Thursday, January 16, 2014

Timewalking Archive Trap: Battle-Civ Beta: Episode #9 The Breaking of Two Tides

As you might be aware, I've recently redownloaded Civilization 2, one of the top three most addicting games ever created (the others being Minecraft and WoW). It brought up a lot of old memories and a quick search through my downloaded Xanga blog revealed that I'd already blogged about a game of Civilization 2. So enjoy this Timewalking Archive Trap from May of 2007.

The first tide that broke was against the city of Byblos, gateway to Egypt and main front of The Pride War. Once the dogged scores of Jade Falcon Timberwolves (all lesser units had been ground to dust by now, dashed to pieces on the iron walls and under the merciless bombs of Byblos and its defenders) had wracked the city and torn it to pieces. Byblos had lost a fifth of its population and could boast very little in the way of being a great city any longer, but as the smoke cleared, it was Timberwolves decked in the Jade Falcon signature green that walked the streets cobbled now with armored plates of thousands dead, both attacker and defender.

The verdant pain train's next stops were in elAmara, Aremetsium, Argos; and a list of other cities apparently designed to accommodate insatiable armies, this one suffering through attrition even as it pulsed with new life from a pure, strong artery that flowed straight from Sudeten.

The second tide was the tide of might from the Persians and Germans. The Jade Falcon commanders quickly learned that the difference between surrounding an enemy and having a foe in the heart of your forces was merely a matter of aggression; aggression the Germans had in spades. Striking steadily with bombers, the Germans and their Persian allies had pounded the defenseless Jade Falcon forces which bordered them. It took years for the Jade Falcons to build their own air forces up, with frequent setbacks from German destruction of factories in Hellas, rookie pilots, constant German aerial victories, decimation of whole divisions under Persian air strikes on remote fortifications, and a German foothold in Hallas gained as part of their "Abstand Luftbase" plan.

The Roman People's Movement continued to exhaust themselves with every ill-prepared assault on each new Roman city they attacked. The effort called-upon--and sapped--their reserves to succeed (and they did succeed), and each time they found themselves 4,000 miles from the nearest allied reinforcements and sandwiched beteween an anvil of Romans on the ground and a hammer of Persians in the sky. Pisae, which had been the birthing place of the RPM and held against the full might of the Old Roman Republic, was crushed utterly, becoming a see-saw city passed between the Persians and Roman People's Movement. By the time The Clans were formed it had become little more than a series of bombed-out wonders inhabited by refugees and Persian troops. Even then, decades passed before it regained it former glory.

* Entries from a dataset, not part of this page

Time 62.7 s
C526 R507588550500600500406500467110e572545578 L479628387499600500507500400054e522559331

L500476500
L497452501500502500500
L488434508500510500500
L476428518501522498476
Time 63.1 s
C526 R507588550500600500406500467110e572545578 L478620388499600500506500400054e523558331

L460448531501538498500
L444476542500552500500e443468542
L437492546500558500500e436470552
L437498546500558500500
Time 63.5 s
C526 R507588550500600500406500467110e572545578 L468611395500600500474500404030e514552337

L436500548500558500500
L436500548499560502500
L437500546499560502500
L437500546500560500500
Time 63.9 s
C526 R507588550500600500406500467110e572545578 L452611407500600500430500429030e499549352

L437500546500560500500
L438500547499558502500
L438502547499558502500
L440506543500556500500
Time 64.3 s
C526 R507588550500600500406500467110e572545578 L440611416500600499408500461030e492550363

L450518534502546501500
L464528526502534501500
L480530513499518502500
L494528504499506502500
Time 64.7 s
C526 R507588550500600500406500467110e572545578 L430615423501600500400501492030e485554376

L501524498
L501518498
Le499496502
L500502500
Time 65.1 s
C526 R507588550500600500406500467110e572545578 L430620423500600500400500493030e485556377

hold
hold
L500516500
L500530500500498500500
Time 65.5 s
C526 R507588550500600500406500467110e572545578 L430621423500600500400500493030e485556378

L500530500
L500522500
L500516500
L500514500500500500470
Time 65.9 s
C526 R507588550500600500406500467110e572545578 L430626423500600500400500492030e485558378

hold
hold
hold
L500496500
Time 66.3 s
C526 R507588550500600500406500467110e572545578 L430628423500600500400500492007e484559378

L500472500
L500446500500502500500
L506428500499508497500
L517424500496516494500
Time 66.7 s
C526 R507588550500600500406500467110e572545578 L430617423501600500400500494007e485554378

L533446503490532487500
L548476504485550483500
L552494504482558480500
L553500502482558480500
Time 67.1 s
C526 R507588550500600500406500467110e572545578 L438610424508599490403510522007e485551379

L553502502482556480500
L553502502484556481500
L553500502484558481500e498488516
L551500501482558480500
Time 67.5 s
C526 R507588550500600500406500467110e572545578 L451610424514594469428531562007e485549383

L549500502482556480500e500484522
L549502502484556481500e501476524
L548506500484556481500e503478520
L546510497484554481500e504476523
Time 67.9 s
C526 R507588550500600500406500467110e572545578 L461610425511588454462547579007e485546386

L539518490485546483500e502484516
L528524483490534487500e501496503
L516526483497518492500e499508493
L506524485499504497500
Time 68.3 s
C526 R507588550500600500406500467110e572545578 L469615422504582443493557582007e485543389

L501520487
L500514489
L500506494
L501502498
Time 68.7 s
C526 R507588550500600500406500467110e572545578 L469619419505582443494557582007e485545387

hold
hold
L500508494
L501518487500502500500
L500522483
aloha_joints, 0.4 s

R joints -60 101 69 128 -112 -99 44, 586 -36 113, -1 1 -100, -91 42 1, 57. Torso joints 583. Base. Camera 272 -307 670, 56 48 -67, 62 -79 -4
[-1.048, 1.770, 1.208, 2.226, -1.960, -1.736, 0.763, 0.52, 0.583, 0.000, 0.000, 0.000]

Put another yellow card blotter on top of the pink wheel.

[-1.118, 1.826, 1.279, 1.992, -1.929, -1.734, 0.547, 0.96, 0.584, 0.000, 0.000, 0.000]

The German half of the second tide saw an utter assault on the Greek and New Greek Colony regions of the Jade Falcon holdings. Germans touted their ancient kinship with the Greeks of old, believing they would be welcomed by their former cousins across the Teutonic Sea. Perhaps it was the bombings they used to soften the cities up or maybe it was the 500 years of the Jade Falcons citizenship, immigration, integration, and breeding, but the first German troops who set foot on the tarmac of Jade Falcon's Air Base One as part of Abstand Luftblase were thrown onto the same pyre as the traitors who supported their regime. That is, once local garrison forces united to form The Falcon Guard and came to take the city back.

The effect of the second tide--though blunted and eventually turned--was unavoidable; the Greek Province and the New Greek Colonies were pulled from The Pride War. They were now devoted to countering the Germans' ability to strike within their countryside at will. They were also the recipent of the Jade Falcon Navy--a destroyer and battleship, the remnants of the Jade Falcon effort to counter the implaccable Eygptian maritime forces.

The 'offspring' of the "Irror" Province, the first new city to be created there since Dirror and Pirror, was demolished by Persians, as was the far-flung, independant colony of John. Along most of the Jade Falcon holdings, lone, unfortified units out of cities were simply not safe, and suffered causalties in excess of 50%. Outside of Egypt (where rebels were still being put down), it was satistically safer to be a front-line unit in The Pride War than to be an engineer in Jade Falcon territory.